This document discusses Machiavelli's views on politics and religion in Renaissance Italy. Specifically, it explains that Machiavelli made the controversial claim that Christian principles and effective political leadership were not always compatible. He argued that achieving political goals sometimes required abandoning Christian values, and that it was naive to think all behavior could be judged based on a single set of values like Christianity. This view challenged the conventional wisdom of the time and contributed to Machiavelli's reputation as a villain in Elizabethan and Jacobean English drama.

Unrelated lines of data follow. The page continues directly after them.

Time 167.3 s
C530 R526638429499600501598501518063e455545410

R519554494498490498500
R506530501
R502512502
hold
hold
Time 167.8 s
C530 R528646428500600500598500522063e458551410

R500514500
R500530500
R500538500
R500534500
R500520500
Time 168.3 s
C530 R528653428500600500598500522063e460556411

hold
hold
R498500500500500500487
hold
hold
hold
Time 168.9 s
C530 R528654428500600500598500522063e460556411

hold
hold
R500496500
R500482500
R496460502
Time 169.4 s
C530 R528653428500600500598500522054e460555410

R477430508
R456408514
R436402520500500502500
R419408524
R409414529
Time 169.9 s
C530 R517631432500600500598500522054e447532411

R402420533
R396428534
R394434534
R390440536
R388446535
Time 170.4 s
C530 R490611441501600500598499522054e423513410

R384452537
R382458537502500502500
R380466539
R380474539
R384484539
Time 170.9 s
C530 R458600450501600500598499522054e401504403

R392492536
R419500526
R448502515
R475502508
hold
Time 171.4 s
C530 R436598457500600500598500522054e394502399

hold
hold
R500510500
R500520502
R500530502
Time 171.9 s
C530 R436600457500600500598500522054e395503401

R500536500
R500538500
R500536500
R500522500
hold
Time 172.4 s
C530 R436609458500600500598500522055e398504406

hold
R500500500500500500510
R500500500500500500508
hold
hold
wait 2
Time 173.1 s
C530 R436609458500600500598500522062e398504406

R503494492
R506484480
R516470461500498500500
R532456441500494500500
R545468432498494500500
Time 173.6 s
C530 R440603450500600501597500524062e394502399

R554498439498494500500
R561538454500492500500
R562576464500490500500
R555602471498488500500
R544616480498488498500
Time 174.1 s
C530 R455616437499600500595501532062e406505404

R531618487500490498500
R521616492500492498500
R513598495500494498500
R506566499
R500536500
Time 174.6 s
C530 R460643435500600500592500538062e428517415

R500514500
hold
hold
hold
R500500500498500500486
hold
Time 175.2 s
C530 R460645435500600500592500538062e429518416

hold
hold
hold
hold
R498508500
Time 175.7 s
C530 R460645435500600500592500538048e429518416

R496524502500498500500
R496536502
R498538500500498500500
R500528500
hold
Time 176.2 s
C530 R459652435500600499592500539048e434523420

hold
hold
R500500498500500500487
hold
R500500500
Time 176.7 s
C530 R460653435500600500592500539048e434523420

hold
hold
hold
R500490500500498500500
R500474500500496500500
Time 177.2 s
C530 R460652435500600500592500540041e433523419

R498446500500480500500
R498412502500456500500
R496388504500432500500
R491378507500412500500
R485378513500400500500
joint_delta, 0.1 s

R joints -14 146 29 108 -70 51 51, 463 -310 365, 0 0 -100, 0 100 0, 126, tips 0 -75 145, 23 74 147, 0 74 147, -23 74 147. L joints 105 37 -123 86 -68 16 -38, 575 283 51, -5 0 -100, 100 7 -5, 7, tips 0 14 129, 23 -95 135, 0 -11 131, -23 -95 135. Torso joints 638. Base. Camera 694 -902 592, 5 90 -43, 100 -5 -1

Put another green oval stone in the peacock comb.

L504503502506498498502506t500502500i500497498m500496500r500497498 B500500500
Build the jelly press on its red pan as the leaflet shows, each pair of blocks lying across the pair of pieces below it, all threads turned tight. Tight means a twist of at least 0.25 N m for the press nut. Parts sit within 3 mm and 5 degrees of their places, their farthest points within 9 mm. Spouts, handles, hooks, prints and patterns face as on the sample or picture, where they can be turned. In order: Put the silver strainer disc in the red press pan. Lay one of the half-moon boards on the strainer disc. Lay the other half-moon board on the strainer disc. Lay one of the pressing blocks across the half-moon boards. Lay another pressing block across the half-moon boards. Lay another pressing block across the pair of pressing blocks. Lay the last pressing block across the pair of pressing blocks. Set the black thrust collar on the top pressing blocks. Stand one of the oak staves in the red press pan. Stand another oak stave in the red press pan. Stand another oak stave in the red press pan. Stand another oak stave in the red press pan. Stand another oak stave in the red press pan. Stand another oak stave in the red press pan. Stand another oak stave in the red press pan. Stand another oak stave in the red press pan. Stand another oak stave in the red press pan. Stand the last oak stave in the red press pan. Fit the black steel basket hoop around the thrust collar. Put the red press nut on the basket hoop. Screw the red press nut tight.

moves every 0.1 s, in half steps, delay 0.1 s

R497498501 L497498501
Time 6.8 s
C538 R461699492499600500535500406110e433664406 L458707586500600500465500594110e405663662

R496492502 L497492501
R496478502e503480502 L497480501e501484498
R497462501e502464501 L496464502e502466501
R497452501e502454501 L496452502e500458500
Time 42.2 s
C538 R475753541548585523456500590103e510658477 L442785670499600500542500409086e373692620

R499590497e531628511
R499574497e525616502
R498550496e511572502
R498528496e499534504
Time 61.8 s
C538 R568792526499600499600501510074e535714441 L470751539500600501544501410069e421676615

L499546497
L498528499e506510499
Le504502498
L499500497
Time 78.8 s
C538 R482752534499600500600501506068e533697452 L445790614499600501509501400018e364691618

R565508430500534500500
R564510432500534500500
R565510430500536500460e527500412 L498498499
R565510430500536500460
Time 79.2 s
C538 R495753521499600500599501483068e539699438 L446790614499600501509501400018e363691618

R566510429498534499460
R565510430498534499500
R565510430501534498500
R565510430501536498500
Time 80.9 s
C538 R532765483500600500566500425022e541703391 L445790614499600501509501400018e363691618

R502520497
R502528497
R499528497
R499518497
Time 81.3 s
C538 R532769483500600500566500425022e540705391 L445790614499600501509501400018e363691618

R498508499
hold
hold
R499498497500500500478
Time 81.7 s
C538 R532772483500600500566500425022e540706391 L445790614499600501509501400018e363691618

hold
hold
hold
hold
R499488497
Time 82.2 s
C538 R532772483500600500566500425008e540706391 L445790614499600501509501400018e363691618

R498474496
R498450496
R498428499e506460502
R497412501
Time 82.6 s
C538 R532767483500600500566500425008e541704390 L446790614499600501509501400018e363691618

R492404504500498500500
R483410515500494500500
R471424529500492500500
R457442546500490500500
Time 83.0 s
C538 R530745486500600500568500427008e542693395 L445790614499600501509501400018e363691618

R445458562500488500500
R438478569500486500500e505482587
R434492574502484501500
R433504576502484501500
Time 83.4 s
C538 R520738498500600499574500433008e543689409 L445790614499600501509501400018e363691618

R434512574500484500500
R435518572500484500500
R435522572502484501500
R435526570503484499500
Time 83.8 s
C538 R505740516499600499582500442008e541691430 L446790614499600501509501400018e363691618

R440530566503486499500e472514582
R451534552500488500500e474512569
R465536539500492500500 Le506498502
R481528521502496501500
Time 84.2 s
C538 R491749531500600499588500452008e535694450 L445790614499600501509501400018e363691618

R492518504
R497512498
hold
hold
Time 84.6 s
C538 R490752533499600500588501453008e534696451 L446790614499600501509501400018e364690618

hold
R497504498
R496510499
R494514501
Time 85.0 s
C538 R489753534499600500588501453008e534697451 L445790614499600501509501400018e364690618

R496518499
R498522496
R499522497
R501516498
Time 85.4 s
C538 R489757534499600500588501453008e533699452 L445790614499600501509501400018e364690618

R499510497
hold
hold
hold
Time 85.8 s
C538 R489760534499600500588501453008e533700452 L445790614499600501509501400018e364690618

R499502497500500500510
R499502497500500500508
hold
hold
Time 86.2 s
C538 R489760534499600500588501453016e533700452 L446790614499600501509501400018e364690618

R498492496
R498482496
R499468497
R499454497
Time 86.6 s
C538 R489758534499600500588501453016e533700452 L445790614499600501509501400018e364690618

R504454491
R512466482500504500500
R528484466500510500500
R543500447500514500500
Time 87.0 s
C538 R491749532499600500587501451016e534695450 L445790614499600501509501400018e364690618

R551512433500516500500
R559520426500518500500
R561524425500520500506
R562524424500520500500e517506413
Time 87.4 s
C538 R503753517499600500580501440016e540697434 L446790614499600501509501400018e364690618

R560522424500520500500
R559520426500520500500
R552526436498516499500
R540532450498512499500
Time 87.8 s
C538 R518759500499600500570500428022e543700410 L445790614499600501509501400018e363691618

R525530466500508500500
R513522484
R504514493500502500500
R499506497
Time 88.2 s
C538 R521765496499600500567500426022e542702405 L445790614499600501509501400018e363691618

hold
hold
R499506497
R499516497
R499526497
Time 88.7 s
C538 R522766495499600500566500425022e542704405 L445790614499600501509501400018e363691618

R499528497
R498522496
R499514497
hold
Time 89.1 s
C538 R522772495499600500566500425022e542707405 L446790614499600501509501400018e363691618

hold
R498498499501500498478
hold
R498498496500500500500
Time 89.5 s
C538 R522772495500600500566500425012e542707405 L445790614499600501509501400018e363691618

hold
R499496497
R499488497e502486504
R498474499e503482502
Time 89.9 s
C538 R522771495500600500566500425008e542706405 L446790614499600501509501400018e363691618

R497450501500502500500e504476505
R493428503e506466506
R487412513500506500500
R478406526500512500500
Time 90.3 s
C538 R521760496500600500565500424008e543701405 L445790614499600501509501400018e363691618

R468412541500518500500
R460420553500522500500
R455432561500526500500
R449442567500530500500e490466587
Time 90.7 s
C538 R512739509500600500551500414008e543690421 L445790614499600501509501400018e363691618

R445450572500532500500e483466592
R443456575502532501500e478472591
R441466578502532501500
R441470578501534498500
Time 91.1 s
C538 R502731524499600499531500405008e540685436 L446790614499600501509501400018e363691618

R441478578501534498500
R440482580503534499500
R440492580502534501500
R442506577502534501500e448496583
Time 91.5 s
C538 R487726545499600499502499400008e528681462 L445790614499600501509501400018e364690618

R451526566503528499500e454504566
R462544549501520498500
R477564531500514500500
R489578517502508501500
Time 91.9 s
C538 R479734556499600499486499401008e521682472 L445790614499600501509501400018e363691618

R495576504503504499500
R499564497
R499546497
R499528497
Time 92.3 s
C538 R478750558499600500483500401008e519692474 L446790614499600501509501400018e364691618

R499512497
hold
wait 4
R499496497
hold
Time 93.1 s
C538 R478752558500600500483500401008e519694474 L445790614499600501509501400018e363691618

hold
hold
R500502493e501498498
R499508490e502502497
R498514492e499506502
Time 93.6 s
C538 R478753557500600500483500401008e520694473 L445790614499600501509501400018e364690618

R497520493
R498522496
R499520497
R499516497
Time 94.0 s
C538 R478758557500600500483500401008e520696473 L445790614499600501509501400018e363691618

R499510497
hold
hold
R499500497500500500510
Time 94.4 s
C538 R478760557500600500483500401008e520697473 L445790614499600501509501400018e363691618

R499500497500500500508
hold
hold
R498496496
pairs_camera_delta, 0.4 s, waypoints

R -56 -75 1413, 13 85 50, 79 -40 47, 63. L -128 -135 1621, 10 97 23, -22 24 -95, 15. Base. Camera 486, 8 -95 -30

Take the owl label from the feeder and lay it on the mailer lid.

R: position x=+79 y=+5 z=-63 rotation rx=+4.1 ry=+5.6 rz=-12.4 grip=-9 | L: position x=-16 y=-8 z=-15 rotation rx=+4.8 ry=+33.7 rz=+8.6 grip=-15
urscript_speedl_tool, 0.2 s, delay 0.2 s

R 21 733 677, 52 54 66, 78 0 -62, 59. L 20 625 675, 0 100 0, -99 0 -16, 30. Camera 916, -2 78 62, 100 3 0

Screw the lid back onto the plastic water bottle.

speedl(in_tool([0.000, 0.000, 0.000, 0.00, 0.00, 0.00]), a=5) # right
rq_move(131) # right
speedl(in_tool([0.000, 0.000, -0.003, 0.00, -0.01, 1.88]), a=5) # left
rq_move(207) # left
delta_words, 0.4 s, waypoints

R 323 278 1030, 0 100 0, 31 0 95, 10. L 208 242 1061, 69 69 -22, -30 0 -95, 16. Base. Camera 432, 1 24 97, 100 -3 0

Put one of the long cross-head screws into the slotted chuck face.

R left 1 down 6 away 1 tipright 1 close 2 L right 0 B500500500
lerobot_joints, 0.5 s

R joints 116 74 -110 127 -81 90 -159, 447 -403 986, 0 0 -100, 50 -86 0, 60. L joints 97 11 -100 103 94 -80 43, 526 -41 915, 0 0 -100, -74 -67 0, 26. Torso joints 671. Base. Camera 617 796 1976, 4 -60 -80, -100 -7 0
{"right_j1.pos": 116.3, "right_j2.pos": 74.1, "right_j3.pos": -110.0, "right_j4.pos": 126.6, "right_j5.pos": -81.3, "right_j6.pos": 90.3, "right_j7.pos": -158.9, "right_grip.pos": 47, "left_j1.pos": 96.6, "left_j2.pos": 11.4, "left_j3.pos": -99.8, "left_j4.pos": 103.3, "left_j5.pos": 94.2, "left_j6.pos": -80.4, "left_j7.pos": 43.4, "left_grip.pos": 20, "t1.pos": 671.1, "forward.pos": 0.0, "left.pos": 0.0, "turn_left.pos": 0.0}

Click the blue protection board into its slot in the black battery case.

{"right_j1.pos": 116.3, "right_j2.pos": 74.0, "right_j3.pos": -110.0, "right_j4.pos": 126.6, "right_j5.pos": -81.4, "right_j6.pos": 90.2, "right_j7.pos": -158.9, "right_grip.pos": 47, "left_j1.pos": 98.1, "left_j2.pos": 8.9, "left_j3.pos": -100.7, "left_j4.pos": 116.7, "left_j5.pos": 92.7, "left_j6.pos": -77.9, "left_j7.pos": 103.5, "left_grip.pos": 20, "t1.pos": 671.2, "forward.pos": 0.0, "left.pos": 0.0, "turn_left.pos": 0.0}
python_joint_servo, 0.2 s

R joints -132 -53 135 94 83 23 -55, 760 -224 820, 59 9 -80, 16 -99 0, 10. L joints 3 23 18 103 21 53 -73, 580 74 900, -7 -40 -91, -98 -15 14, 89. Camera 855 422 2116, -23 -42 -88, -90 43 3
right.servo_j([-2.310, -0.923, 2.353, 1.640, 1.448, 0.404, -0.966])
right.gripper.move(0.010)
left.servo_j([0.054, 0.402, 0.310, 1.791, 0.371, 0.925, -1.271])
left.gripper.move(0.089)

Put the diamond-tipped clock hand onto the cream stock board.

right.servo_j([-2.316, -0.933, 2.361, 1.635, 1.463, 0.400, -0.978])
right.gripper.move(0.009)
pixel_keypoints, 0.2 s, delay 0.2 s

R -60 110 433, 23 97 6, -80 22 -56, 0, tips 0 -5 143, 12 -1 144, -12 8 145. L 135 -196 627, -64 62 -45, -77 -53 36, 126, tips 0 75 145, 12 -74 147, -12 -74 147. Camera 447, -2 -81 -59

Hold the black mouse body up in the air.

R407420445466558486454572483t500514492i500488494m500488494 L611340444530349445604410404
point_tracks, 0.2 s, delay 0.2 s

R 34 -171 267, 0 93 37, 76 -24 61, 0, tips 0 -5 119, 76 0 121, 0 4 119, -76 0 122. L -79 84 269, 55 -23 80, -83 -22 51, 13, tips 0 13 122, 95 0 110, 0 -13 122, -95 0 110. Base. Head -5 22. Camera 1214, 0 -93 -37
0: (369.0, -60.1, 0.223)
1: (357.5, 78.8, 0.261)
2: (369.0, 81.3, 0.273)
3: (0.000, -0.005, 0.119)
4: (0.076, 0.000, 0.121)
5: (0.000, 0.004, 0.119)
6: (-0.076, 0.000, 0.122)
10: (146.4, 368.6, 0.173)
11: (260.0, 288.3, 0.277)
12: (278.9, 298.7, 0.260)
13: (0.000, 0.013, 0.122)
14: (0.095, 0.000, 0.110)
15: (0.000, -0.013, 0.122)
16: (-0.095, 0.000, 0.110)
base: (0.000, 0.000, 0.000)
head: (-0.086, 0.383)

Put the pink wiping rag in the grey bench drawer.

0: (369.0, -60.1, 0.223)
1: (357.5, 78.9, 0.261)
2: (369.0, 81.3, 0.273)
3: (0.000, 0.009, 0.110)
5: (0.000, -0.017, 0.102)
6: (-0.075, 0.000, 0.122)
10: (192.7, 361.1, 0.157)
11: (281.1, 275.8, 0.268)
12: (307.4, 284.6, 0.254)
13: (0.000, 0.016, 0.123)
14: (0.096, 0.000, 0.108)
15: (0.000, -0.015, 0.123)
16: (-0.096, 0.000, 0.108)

This document discusses Machiavelli's views on politics and religion in Renaissance Italy. Specifically, it explains that Machiavelli made the controversial claim that Christian principles and effective political leadership were not always compatible. He argued that achieving political goals sometimes required abandoning Christian values, and that it was naive to think all behavior could be judged based on a single set of values like Christianity. This view challenged the conventional wisdom of the time and contributed to Machiavelli's reputation as a villain in Elizabethan and Jacobean English drama.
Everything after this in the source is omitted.